Ein anderes Tonband, für einen ängstlichen Studenten, bereitete ihn für das bevorstehende Examen vor. Es ist leicht möglich, daß es seinen Zweck erfüllte, denn der Zuspruch war äußerst geschickt angelegt. Es fragt sich jedoch, ob das Tonband im Wachzustand nicht genausogut gewirkt hätte. Vielleicht hatte aber der Therapeutiker recht. Er meinte, daß gewisse unterschwellige Wirkungen in das Unterbewußtsein dringen müßten und das könne nur durch den Hypno-Dämmerzustand geschehen. Mir scheint das ein recht gefährliches Gebiet zu sein, auf dem sich die neuen Lehrmeister bewegen, und ein viel zuwenig erforschtes. Die neuen Institute tragen fast alle Respekt einflößende Namen wie: „Educational Recordings“ und „Psychological Tapes“. Nur der Firmentitel „Sleeping Partners Ltd.“ (Schlafpartner-Gesellschaft) verspricht eigentlich keine elektronische Lehrmethode.

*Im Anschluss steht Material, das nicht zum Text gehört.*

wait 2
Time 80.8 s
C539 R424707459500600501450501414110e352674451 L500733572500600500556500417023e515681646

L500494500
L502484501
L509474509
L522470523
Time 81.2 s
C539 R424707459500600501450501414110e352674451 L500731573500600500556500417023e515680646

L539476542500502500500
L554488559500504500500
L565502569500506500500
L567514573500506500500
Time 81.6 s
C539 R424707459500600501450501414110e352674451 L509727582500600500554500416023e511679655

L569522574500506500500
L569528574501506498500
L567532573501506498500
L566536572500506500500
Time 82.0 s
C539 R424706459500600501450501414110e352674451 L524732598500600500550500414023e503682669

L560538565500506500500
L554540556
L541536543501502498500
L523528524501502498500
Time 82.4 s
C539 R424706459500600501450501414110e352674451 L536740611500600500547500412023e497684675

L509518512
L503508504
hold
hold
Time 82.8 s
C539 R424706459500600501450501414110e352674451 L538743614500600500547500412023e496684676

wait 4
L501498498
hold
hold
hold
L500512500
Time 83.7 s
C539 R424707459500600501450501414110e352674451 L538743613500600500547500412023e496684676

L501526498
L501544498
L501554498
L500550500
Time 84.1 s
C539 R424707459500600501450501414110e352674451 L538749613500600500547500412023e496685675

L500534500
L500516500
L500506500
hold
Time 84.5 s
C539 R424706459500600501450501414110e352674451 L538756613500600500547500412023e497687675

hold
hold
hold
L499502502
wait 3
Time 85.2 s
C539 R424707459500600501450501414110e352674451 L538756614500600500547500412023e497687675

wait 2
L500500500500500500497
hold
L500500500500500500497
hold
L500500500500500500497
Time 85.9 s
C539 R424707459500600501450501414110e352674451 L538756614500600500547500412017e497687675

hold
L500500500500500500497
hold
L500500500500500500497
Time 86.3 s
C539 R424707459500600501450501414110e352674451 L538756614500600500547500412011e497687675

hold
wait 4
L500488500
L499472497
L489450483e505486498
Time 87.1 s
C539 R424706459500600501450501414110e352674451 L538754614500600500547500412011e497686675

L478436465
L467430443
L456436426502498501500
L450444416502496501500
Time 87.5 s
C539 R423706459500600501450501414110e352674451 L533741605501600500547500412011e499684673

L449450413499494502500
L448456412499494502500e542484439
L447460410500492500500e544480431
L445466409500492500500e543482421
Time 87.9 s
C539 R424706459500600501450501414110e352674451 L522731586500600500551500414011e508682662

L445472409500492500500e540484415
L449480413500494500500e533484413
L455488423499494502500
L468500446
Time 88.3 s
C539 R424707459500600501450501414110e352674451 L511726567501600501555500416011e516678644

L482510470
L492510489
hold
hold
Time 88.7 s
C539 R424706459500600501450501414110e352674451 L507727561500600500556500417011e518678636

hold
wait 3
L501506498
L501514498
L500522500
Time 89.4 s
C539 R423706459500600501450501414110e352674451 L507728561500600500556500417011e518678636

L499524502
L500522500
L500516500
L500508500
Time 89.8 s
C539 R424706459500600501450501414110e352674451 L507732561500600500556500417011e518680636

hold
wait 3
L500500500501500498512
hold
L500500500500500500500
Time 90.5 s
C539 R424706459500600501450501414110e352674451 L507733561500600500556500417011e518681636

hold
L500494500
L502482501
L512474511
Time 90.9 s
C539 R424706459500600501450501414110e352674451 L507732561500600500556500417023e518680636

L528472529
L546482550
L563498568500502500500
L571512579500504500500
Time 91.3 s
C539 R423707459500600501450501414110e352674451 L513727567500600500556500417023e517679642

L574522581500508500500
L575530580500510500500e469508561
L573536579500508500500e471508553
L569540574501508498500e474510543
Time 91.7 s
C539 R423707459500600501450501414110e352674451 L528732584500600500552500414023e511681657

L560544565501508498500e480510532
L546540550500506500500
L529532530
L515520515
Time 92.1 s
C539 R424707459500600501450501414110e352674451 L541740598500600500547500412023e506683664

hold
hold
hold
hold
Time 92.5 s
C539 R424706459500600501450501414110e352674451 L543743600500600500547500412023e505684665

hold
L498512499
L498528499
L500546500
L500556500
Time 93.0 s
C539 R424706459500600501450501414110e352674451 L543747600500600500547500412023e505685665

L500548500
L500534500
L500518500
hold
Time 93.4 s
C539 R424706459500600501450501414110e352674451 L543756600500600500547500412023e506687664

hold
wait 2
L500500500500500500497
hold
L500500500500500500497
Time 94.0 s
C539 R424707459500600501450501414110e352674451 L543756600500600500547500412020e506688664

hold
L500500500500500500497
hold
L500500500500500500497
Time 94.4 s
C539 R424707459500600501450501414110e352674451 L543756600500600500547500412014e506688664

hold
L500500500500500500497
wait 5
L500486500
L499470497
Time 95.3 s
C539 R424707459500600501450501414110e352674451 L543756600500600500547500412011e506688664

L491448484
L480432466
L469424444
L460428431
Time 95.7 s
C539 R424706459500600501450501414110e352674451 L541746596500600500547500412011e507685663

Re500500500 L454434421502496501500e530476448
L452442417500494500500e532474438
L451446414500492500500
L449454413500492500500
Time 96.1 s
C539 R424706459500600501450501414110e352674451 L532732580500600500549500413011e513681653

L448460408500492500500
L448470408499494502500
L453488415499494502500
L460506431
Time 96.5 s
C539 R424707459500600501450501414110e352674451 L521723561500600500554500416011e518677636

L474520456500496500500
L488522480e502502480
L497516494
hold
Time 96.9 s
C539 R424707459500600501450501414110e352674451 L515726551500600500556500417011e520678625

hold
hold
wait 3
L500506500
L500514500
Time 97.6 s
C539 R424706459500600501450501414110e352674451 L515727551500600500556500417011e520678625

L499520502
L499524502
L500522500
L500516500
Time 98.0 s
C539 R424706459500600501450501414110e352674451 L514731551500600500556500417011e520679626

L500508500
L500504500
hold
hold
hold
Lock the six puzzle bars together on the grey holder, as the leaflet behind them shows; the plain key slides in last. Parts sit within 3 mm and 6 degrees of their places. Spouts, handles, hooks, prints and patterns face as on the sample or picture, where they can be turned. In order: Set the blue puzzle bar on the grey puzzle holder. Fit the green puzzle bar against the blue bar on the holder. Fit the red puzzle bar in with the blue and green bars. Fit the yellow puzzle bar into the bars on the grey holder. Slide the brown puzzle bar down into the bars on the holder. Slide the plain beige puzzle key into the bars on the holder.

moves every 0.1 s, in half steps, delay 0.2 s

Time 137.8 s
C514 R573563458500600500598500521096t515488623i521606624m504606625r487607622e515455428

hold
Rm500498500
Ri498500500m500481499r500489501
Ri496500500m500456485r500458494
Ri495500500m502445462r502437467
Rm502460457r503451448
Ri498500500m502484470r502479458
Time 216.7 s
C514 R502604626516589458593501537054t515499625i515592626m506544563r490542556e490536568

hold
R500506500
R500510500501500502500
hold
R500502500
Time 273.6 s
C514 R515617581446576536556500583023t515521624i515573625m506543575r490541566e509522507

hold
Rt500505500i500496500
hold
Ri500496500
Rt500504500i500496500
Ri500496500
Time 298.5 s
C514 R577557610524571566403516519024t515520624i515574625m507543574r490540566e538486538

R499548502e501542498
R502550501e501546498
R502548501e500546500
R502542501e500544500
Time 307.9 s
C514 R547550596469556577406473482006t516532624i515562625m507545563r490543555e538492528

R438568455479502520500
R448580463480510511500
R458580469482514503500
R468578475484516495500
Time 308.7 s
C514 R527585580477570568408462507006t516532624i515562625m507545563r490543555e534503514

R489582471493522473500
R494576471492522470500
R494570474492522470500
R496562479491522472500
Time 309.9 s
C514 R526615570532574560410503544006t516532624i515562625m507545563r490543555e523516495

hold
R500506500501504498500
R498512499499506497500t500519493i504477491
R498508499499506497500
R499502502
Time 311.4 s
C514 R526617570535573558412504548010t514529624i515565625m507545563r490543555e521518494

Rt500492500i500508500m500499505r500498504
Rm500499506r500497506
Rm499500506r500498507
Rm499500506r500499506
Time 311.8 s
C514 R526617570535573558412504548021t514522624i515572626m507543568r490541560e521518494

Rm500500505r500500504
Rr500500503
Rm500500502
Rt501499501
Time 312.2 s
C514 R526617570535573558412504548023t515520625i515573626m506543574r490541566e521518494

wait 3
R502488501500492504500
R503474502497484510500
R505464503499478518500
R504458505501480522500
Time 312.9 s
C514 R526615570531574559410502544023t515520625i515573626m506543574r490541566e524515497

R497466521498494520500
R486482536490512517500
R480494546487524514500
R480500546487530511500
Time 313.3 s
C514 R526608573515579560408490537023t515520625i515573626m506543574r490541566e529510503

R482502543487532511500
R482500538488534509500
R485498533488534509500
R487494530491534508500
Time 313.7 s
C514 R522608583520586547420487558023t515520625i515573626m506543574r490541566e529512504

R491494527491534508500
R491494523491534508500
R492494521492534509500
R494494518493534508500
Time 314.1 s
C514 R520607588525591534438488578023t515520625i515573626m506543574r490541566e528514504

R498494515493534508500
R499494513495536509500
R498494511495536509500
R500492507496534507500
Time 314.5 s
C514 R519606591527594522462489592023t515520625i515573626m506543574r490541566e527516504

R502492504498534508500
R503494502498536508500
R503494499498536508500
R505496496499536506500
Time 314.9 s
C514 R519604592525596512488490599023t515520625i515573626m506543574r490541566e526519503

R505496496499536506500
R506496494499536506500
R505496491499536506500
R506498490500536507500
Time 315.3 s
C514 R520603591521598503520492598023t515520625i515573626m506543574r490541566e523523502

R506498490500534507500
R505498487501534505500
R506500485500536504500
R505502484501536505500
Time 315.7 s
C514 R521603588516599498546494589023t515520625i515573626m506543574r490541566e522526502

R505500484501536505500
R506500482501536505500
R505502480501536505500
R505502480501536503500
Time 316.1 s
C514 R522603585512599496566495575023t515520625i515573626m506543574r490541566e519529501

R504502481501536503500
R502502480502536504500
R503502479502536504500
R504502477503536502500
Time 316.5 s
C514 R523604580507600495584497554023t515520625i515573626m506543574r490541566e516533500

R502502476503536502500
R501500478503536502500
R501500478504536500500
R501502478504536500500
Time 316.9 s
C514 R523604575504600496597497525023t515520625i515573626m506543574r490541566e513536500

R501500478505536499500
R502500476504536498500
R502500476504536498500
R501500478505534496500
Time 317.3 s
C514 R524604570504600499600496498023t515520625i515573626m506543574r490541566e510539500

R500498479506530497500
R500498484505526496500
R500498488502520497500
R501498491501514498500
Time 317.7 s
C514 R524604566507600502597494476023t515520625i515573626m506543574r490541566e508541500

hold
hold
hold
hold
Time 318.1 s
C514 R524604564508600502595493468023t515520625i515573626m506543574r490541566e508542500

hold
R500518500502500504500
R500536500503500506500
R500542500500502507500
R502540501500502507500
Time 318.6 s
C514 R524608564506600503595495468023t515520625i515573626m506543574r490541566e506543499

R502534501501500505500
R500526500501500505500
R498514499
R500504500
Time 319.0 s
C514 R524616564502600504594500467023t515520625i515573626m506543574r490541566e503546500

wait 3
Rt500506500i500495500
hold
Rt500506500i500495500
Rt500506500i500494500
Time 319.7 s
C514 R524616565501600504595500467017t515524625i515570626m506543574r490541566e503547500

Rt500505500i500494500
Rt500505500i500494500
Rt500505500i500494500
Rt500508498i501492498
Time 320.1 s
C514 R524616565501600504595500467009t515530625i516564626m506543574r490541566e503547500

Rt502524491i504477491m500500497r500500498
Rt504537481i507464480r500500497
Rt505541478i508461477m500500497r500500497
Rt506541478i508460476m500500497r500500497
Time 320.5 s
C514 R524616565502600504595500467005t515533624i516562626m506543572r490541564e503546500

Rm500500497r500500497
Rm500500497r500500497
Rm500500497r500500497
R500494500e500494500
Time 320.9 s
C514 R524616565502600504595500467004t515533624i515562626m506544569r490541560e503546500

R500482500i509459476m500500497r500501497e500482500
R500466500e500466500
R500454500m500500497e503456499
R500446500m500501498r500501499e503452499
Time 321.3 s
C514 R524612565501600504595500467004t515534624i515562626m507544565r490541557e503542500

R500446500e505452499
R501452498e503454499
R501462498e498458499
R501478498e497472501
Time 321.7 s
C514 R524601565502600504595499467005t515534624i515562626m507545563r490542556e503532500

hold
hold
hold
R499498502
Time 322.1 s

Nun wurden allerdings seit Jahren in Europa, in Amerika, in Rußland und jüngst sogar in Australien Experimente gemacht, im Schlafen zu lernen, die aber keineswegs abgeschlossen sind. Leonid Blisnischenko vom Ukrainischen Institut der Wissenschaften in Kiew behauptet, gute Resultate auf dem Gebiete des Erlernens von Sprachen erzielt zu haben, besonders wenn er der Lehrstimme ein Raumecho gibt, „als käme das Flüstern aus einer anderen Welt“. Dagegen waren die Experimente, welche von Wissenschaftlern der „Rand Corporation of California“ unternommen wurden, vollkommen negativ. Überhaupt scheinen die russischen Versuche einige positive Resultate gehabt zu haben. Diesbezügliche Literatur berichtet von einem Experiment mit zwei Gruppen, denen dieselbe Geschichte im Schlafzustand erzählt wurde. Der einen Gruppe wurde jedoch hypnosuggeriert, die Geschichte nicht zu vergessen, der anderen nicht. Tatsächlich konnten alle Mitglieder der unter Hypnosesuggestion stehenden Gruppe die Erzählung wiederholen und die andere nicht. Angeblich werden auch russische Kosmonauten teilweise im Hypnoschlaf auf radiotechnischem Gebiet ausgebildet. Russische Berichte über Lehrmethoden im Hypnoschlaf verweisen auch auf sogenannte „Wachpunkte“ während des Schlafes, die durch Geräuschstimulantien erzeugt werden. So gibt es natürliche Reiztöne, die gar nicht laut zu sein brauchen, um den Schläfer auf eine leichtere Schlafebene zu bringen; zum Beispiel erwacht eine Mutter, die auf laute Geräusche im Schlaf nicht reagiert, sofort, wenn ihr Säugling auch nur leise anfängt zu weinen. Die Wissenschaftler schließen daraus, daß der Mensch sogar während des Schlafes, wo seine Aufnahmefähigkeit stark eingeschränkt ist, einen Spähmechanismus in seinem Gehirn hat, der „wichtige und unwichtige Informationen, die auf seinen Körper einwirken (die er mit seinen Sinnen wahrnimmt) voneinander unterscheiden kann“. Diese „Wachpunkte“ durch Stimulantien weiter zu untersuchen, ist eine der Aufgaben der Wissenschaftler, Die Wachpunkte sind noch gänzlich unbekannte Phänomene, die auch im tiefsten Schlaf entstehen und vermutlich für das Lernen im Schlaf von größter Wichtigkeit sind.